As a generic answer to the concerns reflected in these questions would be a concept that each of the prime stakeholders in a patient-oriented health care, e.g., patients, physicians/medical staff, healthcare providers, researchers, will eventually have access to an AI system that has been designed to reflect their specific value system (bias). In the respective AI system, this will primarily be reflected in the algorithmic steps for selecting the relevant corpus of knowledge and the step of parameter tuning of the corresponding machine learning models. In some cases, also the subgroups of the different stakeholder categories will have their specific AI system, for example for different clinical disciplines of physicians such as radiologists and surgeons.

A possible design framework for a stakeholder specific AI system would be a (modest) GPT based on an SLM [6], into which the 10 procedural steps as indicated in Fig. 1 are appropriately mapped. The relevance and the rigor cycle as suggested by Heyner et al. [4] augmented with situational details, for example, described in appropriate domain specific knowledge graphs, could serve as fundamental tools in the design of user specific AI systems. Provided with sufficient training data, the tools and code already publicly available for implementing LLMs can make them a powerful AI assistant in specific areas of radiology and surgery.

Discussion

Questions which surface from the theme of AI and MGM relate to why, how, where and when these methods and tools will impact an increasingly AI-based (biased!) decision-making process in health care.

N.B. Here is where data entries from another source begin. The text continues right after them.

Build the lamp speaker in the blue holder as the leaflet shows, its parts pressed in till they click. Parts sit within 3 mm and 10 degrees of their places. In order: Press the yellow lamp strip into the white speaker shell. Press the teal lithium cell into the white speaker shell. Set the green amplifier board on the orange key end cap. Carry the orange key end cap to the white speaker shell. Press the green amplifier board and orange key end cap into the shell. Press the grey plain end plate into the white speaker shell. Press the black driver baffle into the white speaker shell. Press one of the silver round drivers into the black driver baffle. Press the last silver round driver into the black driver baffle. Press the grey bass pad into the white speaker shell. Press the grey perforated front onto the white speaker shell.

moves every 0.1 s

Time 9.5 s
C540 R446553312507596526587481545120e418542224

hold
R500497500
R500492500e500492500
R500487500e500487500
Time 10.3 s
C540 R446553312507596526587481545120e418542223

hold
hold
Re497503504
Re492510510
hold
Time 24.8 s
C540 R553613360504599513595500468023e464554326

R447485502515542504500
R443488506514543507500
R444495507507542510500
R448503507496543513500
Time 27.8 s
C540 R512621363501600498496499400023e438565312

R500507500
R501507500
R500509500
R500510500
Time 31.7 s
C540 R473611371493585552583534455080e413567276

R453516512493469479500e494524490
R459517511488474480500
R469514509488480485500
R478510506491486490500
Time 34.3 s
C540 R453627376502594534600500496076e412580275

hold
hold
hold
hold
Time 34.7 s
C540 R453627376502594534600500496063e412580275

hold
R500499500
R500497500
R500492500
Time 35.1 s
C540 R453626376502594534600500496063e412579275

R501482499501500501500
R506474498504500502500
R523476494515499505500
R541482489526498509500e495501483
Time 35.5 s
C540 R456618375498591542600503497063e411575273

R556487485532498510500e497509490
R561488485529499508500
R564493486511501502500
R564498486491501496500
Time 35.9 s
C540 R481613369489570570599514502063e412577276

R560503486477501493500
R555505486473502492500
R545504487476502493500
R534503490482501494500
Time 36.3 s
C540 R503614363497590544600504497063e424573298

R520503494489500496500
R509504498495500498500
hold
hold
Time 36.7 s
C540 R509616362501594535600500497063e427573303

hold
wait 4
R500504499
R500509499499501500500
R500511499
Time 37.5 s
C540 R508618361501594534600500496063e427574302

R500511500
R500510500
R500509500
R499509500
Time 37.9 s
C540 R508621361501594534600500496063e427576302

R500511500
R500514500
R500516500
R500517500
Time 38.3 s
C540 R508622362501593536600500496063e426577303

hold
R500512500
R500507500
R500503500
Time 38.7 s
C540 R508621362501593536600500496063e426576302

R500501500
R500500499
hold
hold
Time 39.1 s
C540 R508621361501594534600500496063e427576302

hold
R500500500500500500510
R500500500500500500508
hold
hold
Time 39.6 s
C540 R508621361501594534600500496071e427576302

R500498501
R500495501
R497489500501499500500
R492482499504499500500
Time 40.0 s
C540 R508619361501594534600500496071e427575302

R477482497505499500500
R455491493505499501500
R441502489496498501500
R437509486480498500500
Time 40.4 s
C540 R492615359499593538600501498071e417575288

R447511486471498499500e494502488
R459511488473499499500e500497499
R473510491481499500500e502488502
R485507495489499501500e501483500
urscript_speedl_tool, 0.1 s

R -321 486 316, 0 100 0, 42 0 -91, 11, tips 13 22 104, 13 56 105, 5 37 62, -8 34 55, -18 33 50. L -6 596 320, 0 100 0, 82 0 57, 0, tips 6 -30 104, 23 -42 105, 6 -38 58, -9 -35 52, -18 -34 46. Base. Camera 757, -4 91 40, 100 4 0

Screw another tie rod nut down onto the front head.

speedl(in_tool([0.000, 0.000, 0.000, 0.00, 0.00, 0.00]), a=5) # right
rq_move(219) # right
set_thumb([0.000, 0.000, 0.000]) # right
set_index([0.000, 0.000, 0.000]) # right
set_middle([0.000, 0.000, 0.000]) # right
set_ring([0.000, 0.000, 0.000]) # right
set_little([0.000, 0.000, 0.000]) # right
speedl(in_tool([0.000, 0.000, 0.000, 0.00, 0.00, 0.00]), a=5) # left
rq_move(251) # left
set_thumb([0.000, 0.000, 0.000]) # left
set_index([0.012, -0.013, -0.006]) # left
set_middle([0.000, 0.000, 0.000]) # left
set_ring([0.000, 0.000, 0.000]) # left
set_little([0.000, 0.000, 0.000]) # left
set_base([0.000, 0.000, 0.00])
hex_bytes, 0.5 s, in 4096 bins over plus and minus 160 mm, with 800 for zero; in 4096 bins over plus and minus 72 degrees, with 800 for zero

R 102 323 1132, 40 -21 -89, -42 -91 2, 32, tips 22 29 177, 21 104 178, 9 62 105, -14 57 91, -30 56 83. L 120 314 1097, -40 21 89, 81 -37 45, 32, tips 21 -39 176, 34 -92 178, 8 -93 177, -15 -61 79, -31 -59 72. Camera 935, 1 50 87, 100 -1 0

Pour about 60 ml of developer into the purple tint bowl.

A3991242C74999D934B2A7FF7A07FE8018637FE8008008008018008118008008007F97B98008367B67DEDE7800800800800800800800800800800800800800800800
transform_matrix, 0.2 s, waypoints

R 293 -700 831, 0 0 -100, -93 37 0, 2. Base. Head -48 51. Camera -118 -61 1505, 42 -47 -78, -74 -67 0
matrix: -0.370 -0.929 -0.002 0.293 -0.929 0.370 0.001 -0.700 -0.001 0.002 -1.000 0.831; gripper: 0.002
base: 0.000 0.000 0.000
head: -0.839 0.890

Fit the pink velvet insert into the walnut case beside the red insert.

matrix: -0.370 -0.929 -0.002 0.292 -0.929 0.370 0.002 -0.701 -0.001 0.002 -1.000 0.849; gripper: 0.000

For example, how can MGM become an enabler for moving from a data-driven machine learning/AI to a model-driven machine learning/AI in Medicine? In particular, how can certain AI concepts such as transparency, predictability, cause-effect reasoning, cooperativeness, agent and safety driven, data and model interoperability be promoted with MGM? Should model-driven machine learning be the basis on a transparent machine intelligence and replace a current rather black box-based artificial intelligence? Finally, what role will a model-based domain evidence play when it comes to verifying, validating and to evaluating AI algorithms?

Market forces will likely determine the granularity level of stakeholder/user specific AI systems as well as the usage of SLM methods and tools in the domain of health care. Special CARS workshops and think tanks are planned as enablers for this new direction for assisting selected parts of medicine, e.g., radiology and surgery. A long term aim of CARS for professionals in these disciplines is a personalized AI system. A fundamental question for the future remains whether society wants a quasi-wisdom-oriented healthcare system based on data-driven intelligence (with AI) or a human curated wisdom, based on model-driven intelligence (with and without AI)?